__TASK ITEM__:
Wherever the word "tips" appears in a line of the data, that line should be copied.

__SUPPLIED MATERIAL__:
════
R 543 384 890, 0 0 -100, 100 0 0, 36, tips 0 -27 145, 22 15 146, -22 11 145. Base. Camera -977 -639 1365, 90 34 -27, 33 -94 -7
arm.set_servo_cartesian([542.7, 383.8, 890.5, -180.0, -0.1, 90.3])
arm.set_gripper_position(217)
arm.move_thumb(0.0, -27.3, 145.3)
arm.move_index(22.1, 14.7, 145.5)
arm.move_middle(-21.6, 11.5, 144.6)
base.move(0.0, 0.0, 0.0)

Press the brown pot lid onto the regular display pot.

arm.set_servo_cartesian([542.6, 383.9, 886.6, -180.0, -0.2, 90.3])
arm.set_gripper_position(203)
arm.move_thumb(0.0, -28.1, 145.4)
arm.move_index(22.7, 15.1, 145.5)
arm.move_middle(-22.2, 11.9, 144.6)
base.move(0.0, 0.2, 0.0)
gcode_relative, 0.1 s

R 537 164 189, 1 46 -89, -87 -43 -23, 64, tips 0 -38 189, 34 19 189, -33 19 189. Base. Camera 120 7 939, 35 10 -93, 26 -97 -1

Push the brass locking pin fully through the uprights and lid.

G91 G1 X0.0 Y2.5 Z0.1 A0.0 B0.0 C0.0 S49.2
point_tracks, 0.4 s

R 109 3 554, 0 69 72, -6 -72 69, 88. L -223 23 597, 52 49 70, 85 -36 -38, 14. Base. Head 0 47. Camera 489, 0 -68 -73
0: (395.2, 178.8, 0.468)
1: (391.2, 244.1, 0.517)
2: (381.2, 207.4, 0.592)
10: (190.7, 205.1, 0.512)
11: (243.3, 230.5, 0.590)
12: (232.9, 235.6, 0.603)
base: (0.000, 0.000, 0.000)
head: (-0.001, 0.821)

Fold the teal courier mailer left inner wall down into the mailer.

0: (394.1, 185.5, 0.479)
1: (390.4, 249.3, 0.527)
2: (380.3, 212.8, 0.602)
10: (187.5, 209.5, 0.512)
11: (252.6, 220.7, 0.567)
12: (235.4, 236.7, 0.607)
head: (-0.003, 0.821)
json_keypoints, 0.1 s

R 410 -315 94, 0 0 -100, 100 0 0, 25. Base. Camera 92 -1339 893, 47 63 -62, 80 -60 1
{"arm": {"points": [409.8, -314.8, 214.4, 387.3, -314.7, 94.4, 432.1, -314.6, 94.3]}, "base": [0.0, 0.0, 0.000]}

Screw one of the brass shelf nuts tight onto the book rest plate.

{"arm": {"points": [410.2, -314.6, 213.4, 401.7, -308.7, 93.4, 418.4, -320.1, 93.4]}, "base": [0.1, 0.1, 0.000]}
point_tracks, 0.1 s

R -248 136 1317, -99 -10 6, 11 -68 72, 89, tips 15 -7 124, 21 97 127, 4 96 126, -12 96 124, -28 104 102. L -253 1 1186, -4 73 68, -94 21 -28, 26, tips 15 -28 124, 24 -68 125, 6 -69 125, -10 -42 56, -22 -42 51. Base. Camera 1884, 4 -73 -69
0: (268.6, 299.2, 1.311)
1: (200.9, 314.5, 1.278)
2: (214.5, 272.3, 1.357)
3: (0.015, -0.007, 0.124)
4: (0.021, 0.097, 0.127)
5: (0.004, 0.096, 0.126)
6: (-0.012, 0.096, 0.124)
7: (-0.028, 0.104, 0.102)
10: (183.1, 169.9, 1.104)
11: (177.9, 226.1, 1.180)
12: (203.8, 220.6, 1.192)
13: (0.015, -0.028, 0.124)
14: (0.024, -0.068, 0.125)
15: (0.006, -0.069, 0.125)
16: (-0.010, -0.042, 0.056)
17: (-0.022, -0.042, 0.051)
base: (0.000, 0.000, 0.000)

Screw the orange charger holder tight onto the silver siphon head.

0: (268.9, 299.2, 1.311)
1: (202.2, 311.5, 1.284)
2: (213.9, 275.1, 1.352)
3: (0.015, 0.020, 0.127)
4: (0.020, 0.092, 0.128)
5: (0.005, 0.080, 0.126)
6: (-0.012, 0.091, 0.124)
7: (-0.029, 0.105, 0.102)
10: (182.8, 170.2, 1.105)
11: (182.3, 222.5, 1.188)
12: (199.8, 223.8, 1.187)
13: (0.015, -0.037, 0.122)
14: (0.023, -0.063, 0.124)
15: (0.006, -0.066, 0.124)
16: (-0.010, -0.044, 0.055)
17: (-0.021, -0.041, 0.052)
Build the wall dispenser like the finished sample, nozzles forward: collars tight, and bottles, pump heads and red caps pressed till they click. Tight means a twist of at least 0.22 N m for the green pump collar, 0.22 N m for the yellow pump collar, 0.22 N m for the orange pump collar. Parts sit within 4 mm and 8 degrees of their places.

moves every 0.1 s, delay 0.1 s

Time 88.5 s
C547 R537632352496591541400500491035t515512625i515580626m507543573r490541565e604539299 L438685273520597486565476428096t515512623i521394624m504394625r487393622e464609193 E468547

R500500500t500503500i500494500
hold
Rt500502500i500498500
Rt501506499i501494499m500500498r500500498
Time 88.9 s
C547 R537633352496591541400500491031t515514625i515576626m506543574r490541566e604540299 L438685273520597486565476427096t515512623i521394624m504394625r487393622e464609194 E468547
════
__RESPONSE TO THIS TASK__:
R 543 384 890, 0 0 -100, 100 0 0, 36, tips 0 -27 145, 22 15 146, -22 11 145. Base. Camera -977 -639 1365, 90 34 -27, 33 -94 -7
R 537 164 189, 1 46 -89, -87 -43 -23, 64, tips 0 -38 189, 34 19 189, -33 19 189. Base. Camera 120 7 939, 35 10 -93, 26 -97 -1
R -248 136 1317, -99 -10 6, 11 -68 72, 89, tips 15 -7 124, 21 97 127, 4 96 126, -12 96 124, -28 104 102. L -253 1 1186, -4 73 68, -94 21 -28, 26, tips 15 -28 124, 24 -68 125, 6 -69 125, -10 -42 56, -22 -42 51. Base. Camera 1884, 4 -73 -69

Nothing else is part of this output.